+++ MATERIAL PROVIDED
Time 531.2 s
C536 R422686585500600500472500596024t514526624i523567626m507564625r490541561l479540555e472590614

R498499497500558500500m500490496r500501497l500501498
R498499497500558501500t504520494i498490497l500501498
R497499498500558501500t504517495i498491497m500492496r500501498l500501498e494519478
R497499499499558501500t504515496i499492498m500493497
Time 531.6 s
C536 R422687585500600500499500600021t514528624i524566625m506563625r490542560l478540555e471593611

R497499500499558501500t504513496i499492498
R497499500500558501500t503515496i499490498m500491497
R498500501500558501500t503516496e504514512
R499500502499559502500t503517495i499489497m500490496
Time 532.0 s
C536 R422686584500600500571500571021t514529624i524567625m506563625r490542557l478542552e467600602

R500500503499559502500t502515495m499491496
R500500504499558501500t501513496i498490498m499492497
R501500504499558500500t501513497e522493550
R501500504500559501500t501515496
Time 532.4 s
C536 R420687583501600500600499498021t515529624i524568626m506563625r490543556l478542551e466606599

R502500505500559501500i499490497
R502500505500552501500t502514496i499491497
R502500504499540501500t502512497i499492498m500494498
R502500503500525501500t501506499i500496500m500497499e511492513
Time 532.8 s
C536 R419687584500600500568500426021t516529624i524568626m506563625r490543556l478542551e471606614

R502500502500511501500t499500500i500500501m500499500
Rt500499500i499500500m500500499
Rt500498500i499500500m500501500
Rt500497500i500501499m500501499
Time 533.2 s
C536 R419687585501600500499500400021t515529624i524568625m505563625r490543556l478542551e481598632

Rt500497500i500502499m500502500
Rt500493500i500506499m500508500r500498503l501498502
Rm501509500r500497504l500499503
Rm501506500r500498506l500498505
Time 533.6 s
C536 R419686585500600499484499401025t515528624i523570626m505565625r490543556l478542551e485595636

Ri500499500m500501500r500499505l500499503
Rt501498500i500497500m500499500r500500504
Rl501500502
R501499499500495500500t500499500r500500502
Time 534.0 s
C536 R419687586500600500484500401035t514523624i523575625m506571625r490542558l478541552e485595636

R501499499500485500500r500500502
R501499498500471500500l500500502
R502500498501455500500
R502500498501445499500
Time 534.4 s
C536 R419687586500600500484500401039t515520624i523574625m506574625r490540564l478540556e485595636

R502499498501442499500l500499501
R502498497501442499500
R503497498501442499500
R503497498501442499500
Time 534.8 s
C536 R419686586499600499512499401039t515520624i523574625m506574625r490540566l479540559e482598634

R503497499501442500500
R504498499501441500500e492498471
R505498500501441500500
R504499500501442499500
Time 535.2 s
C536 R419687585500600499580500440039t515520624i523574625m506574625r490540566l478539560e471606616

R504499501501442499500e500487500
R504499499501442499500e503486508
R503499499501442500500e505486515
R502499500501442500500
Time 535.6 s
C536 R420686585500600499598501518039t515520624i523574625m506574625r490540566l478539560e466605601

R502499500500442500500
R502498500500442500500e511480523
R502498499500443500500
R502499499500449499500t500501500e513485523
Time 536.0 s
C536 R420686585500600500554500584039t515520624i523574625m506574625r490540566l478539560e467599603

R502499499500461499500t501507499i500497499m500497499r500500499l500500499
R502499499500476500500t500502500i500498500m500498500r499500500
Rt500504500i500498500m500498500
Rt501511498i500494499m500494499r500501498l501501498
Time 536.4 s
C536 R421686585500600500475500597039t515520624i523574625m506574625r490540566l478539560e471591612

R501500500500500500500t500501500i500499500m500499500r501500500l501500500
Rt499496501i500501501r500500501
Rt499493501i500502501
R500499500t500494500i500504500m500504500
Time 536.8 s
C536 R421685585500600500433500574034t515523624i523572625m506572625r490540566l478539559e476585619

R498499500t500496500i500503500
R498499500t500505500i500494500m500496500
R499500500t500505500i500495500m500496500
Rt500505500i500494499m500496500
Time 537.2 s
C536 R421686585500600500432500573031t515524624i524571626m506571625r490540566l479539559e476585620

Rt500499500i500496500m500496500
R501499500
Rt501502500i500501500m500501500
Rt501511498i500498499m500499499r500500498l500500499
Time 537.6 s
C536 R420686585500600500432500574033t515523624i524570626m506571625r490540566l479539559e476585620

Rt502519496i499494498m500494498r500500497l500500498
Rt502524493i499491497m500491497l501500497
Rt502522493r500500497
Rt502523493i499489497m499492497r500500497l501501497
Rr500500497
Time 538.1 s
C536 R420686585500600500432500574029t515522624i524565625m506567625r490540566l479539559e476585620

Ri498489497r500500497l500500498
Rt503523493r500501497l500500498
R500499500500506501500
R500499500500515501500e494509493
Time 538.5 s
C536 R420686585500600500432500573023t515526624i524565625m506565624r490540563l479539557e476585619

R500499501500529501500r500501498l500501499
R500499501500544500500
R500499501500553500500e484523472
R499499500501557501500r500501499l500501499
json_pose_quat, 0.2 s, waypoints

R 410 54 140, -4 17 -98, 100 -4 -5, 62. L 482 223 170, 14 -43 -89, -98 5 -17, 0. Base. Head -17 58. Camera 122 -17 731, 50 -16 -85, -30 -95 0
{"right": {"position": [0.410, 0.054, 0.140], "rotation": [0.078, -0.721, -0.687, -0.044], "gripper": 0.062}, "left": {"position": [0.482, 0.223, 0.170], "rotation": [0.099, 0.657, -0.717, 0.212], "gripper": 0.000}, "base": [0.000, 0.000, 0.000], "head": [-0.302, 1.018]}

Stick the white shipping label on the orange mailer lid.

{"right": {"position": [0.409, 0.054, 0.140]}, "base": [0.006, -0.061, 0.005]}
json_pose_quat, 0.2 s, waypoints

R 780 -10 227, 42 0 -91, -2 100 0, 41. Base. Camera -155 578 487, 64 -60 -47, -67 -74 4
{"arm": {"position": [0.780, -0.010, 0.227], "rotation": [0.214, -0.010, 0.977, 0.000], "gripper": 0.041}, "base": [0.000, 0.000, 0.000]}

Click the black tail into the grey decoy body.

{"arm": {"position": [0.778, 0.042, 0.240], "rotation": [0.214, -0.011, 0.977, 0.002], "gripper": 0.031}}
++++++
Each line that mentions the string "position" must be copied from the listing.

{"right": {"position": [0.410, 0.054, 0.140], "rotation": [0.078, -0.721, -0.687, -0.044], "gripper": 0.062}, "left": {"position": [0.482, 0.223, 0.170], "rotation": [0.099, 0.657, -0.717, 0.212], "gripper": 0.000}, "base": [0.000, 0.000, 0.000], "head": [-0.302, 1.018]}
{"right": {"position": [0.409, 0.054, 0.140]}, "base": [0.006, -0.061, 0.005]}
{"arm": {"position": [0.780, -0.010, 0.227], "rotation": [0.214, -0.010, 0.977, 0.000], "gripper": 0.041}, "base": [0.000, 0.000, 0.000]}
{"arm": {"position": [0.778, 0.042, 0.240], "rotation": [0.214, -0.011, 0.977, 0.002], "gripper": 0.031}}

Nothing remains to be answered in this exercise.